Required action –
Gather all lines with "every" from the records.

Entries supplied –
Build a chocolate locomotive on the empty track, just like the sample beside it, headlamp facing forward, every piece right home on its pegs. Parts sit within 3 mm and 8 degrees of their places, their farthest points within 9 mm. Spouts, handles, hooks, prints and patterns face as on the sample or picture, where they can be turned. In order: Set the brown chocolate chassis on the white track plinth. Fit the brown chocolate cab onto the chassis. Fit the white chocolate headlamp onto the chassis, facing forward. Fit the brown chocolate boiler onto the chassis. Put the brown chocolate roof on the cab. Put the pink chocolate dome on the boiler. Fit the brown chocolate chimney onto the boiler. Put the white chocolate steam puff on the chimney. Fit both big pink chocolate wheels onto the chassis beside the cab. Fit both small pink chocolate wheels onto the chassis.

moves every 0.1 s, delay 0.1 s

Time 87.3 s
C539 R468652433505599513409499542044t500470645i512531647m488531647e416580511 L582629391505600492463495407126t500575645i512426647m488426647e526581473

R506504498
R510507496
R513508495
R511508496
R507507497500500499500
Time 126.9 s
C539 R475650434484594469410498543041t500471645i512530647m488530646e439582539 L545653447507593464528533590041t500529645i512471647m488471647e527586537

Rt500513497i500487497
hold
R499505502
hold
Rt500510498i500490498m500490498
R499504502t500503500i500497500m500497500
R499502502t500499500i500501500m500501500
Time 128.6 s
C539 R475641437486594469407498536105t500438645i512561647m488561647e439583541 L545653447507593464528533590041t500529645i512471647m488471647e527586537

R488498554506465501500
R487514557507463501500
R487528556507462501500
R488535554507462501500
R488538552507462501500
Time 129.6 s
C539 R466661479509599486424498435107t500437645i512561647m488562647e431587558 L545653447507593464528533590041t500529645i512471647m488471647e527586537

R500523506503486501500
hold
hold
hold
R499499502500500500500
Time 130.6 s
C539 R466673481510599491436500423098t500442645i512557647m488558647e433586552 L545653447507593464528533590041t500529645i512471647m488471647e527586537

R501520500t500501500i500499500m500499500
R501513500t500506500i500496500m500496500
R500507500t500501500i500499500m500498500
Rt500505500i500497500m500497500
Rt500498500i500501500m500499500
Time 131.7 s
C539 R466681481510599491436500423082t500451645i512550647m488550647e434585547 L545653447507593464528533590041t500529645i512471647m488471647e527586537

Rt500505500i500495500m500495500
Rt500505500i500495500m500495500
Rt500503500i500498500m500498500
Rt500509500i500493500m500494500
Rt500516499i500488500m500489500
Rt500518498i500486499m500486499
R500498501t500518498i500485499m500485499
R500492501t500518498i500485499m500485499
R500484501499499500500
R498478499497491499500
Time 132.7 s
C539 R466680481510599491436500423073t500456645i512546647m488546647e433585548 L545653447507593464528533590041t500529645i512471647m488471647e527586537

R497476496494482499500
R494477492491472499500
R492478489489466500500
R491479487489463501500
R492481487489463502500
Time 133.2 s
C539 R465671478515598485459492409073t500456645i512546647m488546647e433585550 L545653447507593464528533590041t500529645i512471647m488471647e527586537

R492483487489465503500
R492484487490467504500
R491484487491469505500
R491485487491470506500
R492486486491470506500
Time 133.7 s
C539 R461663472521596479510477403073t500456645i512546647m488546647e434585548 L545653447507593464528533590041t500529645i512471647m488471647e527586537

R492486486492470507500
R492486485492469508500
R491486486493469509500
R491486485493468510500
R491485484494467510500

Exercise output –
Build a chocolate locomotive on the empty track, just like the sample beside it, headlamp facing forward, every piece right home on its pegs. Parts sit within 3 mm and 8 degrees of their places, their farthest points within 9 mm. Spouts, handles, hooks, prints and patterns face as on the sample or picture, where they can be turned. In order: Set the brown chocolate chassis on the white track plinth. Fit the brown chocolate cab onto the chassis. Fit the white chocolate headlamp onto the chassis, facing forward. Fit the brown chocolate boiler onto the chassis. Put the brown chocolate roof on the cab. Put the pink chocolate dome on the boiler. Fit the brown chocolate chimney onto the boiler. Put the white chocolate steam puff on the chimney. Fit both big pink chocolate wheels onto the chassis beside the cab. Fit both small pink chocolate wheels onto the chassis.
moves every 0.1 s, delay 0.1 s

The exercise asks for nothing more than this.